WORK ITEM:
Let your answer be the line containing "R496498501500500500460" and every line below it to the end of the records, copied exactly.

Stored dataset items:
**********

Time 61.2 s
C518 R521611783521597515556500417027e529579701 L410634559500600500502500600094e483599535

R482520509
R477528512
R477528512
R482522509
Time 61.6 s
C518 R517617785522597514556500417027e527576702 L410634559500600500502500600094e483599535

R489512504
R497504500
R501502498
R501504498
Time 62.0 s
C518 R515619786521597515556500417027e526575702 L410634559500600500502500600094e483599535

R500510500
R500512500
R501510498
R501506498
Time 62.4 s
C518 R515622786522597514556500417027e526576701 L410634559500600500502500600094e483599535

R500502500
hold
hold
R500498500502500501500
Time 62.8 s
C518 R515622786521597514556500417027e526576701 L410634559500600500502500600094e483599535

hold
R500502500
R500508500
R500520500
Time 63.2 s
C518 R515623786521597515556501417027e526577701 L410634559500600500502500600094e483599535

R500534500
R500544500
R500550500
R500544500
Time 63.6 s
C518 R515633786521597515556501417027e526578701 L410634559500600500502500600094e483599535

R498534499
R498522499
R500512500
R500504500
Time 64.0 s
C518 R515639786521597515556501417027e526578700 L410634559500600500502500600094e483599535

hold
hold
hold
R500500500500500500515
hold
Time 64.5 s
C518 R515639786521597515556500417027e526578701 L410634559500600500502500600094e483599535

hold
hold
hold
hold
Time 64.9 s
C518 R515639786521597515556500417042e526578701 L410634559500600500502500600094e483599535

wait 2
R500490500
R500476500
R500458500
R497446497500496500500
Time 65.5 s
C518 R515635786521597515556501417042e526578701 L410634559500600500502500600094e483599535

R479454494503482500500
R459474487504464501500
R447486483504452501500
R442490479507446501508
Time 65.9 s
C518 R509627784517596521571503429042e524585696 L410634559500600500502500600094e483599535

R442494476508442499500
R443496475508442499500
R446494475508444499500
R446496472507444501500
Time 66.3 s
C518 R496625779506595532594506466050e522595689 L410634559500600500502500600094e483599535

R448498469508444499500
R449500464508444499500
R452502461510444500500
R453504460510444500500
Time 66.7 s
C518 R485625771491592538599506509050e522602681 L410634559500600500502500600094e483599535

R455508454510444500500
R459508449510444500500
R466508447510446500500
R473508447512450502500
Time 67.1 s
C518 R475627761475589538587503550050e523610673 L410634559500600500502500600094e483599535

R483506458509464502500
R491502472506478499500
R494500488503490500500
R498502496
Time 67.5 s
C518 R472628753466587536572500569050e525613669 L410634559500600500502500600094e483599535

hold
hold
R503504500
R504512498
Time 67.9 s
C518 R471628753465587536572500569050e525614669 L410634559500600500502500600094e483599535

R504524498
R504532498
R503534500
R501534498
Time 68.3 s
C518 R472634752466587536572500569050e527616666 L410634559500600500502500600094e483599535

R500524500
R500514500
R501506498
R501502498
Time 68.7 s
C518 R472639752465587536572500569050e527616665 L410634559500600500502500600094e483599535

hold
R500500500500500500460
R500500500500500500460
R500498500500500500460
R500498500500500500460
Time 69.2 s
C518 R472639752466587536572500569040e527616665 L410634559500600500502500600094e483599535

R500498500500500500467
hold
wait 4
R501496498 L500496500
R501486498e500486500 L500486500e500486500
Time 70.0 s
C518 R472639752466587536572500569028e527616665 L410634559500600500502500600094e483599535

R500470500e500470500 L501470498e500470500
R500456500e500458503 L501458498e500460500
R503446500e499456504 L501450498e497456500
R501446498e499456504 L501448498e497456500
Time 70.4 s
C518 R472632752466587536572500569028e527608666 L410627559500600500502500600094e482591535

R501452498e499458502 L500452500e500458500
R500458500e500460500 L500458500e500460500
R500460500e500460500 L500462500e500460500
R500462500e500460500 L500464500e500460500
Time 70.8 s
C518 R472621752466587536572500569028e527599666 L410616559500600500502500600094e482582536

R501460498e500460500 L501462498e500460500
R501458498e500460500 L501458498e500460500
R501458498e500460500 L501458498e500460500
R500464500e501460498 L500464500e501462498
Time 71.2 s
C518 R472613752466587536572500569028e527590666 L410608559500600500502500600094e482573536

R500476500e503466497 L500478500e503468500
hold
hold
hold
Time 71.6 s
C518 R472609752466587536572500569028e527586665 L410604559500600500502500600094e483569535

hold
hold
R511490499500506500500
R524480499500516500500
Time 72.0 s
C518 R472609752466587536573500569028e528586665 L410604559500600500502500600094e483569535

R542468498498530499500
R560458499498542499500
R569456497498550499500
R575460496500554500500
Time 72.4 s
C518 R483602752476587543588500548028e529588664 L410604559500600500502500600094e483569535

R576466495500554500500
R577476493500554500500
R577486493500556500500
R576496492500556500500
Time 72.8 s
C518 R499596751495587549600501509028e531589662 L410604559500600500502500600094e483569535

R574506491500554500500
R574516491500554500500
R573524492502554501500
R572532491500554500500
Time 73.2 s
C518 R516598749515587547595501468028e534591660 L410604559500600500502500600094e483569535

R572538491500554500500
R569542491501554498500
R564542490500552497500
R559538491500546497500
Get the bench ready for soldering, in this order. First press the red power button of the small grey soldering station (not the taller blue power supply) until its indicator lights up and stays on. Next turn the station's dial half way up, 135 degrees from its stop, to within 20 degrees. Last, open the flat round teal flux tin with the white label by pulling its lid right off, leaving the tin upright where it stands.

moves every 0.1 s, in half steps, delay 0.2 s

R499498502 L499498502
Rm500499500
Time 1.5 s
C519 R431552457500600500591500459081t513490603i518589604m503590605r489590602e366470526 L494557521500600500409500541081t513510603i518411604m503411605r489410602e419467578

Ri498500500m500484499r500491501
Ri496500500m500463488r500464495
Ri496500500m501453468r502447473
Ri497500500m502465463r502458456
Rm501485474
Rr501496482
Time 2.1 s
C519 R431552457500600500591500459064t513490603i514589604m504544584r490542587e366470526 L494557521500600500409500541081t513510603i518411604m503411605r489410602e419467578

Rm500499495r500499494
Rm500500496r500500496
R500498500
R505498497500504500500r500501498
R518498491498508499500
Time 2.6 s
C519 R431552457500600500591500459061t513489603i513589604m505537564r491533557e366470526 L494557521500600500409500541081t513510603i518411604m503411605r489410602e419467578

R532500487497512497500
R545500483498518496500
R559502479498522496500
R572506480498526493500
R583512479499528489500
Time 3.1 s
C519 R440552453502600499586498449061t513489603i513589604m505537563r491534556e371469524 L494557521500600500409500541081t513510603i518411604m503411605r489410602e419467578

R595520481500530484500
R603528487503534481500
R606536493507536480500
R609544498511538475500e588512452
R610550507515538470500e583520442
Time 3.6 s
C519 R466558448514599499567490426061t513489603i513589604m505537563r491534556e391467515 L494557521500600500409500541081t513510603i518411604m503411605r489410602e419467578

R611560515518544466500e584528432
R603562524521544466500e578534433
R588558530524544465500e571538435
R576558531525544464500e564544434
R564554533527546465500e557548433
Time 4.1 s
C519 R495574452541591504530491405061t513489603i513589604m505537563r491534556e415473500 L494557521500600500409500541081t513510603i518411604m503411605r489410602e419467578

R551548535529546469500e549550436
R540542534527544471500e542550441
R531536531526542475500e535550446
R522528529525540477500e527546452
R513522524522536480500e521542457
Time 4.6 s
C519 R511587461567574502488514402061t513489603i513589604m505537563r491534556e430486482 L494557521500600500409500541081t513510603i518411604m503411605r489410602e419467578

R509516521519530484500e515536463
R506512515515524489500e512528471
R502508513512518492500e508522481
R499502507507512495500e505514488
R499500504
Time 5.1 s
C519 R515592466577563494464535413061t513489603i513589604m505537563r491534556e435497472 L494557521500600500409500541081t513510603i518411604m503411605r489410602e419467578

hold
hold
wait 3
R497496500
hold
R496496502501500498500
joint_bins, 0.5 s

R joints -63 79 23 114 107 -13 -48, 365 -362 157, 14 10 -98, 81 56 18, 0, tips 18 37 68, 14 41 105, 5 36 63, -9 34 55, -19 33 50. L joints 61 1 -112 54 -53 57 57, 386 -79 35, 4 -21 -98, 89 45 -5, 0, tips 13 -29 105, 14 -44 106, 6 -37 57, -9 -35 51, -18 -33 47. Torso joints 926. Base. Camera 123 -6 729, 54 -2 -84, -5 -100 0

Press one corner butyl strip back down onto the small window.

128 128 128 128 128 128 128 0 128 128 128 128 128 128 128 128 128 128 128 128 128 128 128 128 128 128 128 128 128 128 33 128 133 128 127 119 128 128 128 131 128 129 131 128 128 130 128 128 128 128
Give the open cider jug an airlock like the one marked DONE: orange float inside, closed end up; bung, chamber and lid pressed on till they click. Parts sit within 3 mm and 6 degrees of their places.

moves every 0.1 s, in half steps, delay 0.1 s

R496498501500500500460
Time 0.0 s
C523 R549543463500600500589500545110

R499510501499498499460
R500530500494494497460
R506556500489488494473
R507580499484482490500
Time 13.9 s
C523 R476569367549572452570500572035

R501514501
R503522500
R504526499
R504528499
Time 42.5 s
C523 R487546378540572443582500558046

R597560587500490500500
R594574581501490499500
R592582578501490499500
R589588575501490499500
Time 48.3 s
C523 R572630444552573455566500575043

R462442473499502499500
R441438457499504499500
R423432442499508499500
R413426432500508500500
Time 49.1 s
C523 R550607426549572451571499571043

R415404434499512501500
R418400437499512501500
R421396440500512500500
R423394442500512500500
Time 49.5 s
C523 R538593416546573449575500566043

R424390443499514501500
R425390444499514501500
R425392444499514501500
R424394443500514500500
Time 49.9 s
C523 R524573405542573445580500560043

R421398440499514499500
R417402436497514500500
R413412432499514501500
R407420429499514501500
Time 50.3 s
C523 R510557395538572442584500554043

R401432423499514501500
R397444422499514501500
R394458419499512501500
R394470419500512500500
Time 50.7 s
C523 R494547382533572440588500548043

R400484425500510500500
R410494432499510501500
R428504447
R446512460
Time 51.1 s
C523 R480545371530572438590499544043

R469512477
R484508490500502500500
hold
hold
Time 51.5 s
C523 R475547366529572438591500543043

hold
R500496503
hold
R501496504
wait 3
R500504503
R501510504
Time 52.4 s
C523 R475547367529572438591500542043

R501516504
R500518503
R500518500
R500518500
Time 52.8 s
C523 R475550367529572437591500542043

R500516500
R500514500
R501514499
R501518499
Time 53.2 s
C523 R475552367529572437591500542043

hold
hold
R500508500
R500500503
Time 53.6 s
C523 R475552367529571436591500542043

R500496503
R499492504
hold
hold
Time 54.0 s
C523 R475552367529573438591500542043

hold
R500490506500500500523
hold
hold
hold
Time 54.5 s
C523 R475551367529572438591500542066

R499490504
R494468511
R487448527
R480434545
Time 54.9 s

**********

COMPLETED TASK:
R496498501500500500460
Time 0.0 s
C523 R549543463500600500589500545110

R499510501499498499460
R500530500494494497460
R506556500489488494473
R507580499484482490500
Time 13.9 s
C523 R476569367549572452570500572035

R501514501
R503522500
R504526499
R504528499
Time 42.5 s
C523 R487546378540572443582500558046

R597560587500490500500
R594574581501490499500
R592582578501490499500
R589588575501490499500
Time 48.3 s
C523 R572630444552573455566500575043

R462442473499502499500
R441438457499504499500
R423432442499508499500
R413426432500508500500
Time 49.1 s
C523 R550607426549572451571499571043

R415404434499512501500
R418400437499512501500
R421396440500512500500
R423394442500512500500
Time 49.5 s
C523 R538593416546573449575500566043

R424390443499514501500
R425390444499514501500
R425392444499514501500
R424394443500514500500
Time 49.9 s
C523 R524573405542573445580500560043

R421398440499514499500
R417402436497514500500
R413412432499514501500
R407420429499514501500
Time 50.3 s
C523 R510557395538572442584500554043

R401432423499514501500
R397444422499514501500
R394458419499512501500
R394470419500512500500
Time 50.7 s
C523 R494547382533572440588500548043

R400484425500510500500
R410494432499510501500
R428504447
R446512460
Time 51.1 s
C523 R480545371530572438590499544043

R469512477
R484508490500502500500
hold
hold
Time 51.5 s
C523 R475547366529572438591500543043

hold
R500496503
hold
R501496504
wait 3
R500504503
R501510504
Time 52.4 s
C523 R475547367529572438591500542043

R501516504
R500518503
R500518500
R500518500
Time 52.8 s
C523 R475550367529572437591500542043

R500516500
R500514500
R501514499
R501518499
Time 53.2 s
C523 R475552367529572437591500542043

hold
hold
R500508500
R500500503
Time 53.6 s
C523 R475552367529571436591500542043

R500496503
R499492504
hold
hold
Time 54.0 s
C523 R475552367529573438591500542043

hold
R500490506500500500523
hold
hold
hold
Time 54.5 s
C523 R475551367529572438591500542066

R499490504
R494468511
R487448527
R480434545
Time 54.9 s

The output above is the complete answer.